I am building SDC pipeline using http client as origin. Output of api call is json (could be nested jason).

After few stages like rename/pivote/flatten, I and writing data into S3. Next stage is hive query reading data from extrenal table reading data from S3 and inserting into final parquet table.

Source API has batch size limitations (some are allowing only 1000 records at a time and some are 2000).  

SDC pipeline is working fine pulling data in a batches and inserting into final table using offsets if data is more than batch size.  

For every batch S3 stage is creating a file and S3 event is getting fired and executing remaining stages of the pipeline. 

Issue: 

This is taking long time when we have data more than 100000 records. 

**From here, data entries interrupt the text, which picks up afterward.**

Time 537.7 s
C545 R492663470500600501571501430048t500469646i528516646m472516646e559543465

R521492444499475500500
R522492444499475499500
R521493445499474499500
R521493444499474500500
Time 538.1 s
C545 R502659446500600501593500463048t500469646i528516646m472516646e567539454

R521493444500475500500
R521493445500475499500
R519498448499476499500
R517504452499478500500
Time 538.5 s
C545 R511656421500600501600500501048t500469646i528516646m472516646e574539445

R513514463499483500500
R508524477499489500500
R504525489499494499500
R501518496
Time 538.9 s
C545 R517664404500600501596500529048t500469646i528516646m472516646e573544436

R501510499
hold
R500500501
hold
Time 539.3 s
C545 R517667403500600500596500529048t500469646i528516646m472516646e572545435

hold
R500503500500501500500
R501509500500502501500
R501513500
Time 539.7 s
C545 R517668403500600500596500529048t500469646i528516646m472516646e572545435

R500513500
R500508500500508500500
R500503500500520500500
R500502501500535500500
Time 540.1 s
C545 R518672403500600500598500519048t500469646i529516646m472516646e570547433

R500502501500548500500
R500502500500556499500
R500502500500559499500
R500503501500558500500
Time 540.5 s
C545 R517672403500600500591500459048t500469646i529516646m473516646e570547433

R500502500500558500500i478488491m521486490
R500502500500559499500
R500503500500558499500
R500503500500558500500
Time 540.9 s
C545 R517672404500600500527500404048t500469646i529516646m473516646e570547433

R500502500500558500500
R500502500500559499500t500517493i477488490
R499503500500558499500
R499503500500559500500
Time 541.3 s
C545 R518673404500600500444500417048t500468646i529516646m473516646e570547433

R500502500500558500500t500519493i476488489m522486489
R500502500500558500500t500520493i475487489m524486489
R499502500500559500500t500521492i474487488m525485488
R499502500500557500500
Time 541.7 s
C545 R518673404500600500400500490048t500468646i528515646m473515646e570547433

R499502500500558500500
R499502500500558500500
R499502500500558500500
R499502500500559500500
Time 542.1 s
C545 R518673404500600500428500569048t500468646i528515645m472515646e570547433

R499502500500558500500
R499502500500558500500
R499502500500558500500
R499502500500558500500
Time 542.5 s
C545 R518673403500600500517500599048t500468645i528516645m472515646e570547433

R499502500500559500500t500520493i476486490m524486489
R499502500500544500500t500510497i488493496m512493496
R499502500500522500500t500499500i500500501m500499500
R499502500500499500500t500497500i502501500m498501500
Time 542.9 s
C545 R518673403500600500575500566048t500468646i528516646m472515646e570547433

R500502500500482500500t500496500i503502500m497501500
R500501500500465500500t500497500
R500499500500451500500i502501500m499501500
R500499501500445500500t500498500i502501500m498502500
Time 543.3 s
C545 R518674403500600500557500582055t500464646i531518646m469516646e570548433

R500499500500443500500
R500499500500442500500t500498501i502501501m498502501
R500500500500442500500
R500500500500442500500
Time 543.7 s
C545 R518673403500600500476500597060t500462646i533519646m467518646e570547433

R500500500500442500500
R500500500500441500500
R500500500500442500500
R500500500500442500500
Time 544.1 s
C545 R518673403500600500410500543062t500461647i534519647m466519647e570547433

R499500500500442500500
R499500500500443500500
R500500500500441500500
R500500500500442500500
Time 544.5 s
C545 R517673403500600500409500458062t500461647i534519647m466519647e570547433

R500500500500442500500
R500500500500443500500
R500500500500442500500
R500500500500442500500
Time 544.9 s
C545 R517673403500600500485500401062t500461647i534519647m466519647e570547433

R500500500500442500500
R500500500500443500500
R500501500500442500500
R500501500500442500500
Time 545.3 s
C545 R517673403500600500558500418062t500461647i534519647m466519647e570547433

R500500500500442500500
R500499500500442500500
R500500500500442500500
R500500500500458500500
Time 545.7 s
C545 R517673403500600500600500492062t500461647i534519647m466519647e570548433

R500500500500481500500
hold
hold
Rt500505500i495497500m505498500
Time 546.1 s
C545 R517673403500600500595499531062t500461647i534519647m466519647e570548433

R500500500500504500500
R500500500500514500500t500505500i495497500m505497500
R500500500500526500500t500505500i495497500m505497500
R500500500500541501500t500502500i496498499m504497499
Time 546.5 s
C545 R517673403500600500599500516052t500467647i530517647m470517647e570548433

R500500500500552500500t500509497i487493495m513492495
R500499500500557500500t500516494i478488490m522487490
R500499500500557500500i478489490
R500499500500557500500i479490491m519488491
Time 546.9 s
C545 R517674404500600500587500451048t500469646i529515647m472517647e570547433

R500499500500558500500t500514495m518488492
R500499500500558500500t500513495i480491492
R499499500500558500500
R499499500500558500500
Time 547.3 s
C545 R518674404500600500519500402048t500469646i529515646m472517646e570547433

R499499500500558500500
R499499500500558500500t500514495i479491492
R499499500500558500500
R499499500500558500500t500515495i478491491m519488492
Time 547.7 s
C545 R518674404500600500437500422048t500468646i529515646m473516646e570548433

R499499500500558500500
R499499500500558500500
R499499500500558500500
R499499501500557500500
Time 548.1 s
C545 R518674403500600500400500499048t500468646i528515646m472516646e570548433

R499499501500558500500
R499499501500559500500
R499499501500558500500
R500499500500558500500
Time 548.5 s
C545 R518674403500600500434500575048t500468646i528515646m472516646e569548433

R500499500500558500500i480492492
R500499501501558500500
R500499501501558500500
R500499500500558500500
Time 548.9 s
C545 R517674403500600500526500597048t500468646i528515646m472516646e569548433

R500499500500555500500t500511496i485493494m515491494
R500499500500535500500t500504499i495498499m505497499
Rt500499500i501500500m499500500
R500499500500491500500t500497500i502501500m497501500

Is there better way to improve perfomance of this SDC pipeline. Most of the time is taken by Hive query stage. IS there way to not execute Hive query or/and  other stages after the S3 stage until all data from API call has been received in S3.

here is typical pipeline

 

Thanks in advance 

Meghraj

@meghraj 

In this case you can split this pipeline into 2 pipelines.

Pipeline 1 :

This will fetch data from HTTP client and store data into S3 bucket.

Pipeline 2 :

This will fetch data from S3 bucket and send to destination.

 

If there are dependency in between pipelines , then create jobs for pipeline 1 and 2  and create an orchestration pipeline and it will help to  increase the performance.  

 

Below link is for orchestration pipeline creation.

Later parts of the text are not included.